The tendency of the rich toward hard-heartedness is especially troubling in view of growing global inequality, which has only been exacerbated by the COVID-19 pandemic. Life-threatening hardships associated with inequality including poor health, more violence, and deteriorating social trust will only persist in a world where those who hold the most political and economic power come from privileged backgrounds and perceive no need for change.

“If social class influences how much we care about others, then the most powerful among us may be the least likely to make decisions that help the needy and the poor,” says Piff.

This behavior is not necessarily engrained, he says, but likely results from lifestyles that isolate and separate the rich from the reality of harsh living conditions for much of the world.
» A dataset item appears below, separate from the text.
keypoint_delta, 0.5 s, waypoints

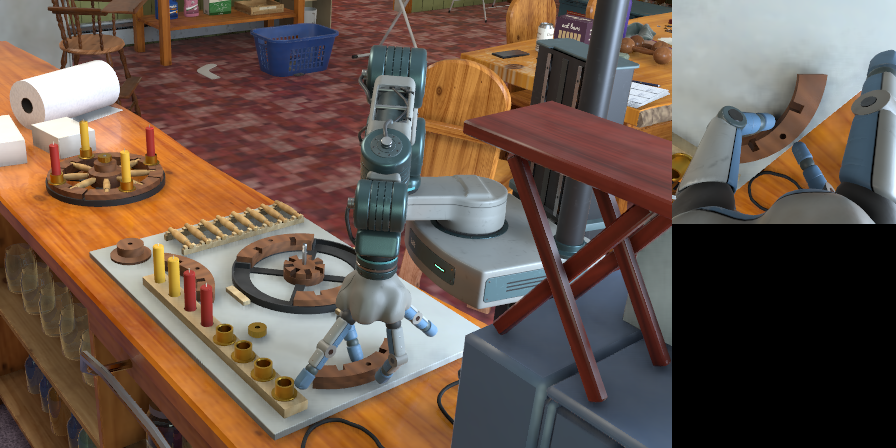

Additional research has shown that once directly exposed to the circumstances of the less fortunate, rich people’s “levels of egalitarianism and empathy can be restored.”

We see signs of this latent generosity in recent years, as more rich people seek ways to spread their wealth. This includes the Giving Pledge, founded by Bill and Melinda Gates, which began with 40 of American’s wealthiest committing to give away most of their wealth to help create a better society. The pledge has now gone global and includes more than two hundred of the world’s wealthiest people.  

Natural fascination

As for why the rest of us can be both repelled and riveted by the often-atrocious conduct of the rich and powerful, it may come down simply to a natural fascination with human behaviour in all its iterations.

What’s most important is that our we continue to find ways to thwart the accumulation of wealth and power by just a few. The richest one per cent now control 25 per cent of Canada’s wealth. a mere one per cent tax on wealth over $20 million in Canada would generate about $10 billion in year one, enough to dramatically alleviate poverty, support child care, health care and seniors care while more aggressively tackling climate change. In the U.S., progressives are advocating for an even more aggressive tax rate of up to six per cent on wealth over $1 billion and eight per cent over $10 billion.

Leaders in both countries have committed to moving soon to impose a new tax on the wealthy, knowing they can’t be counted on to share the pretzels.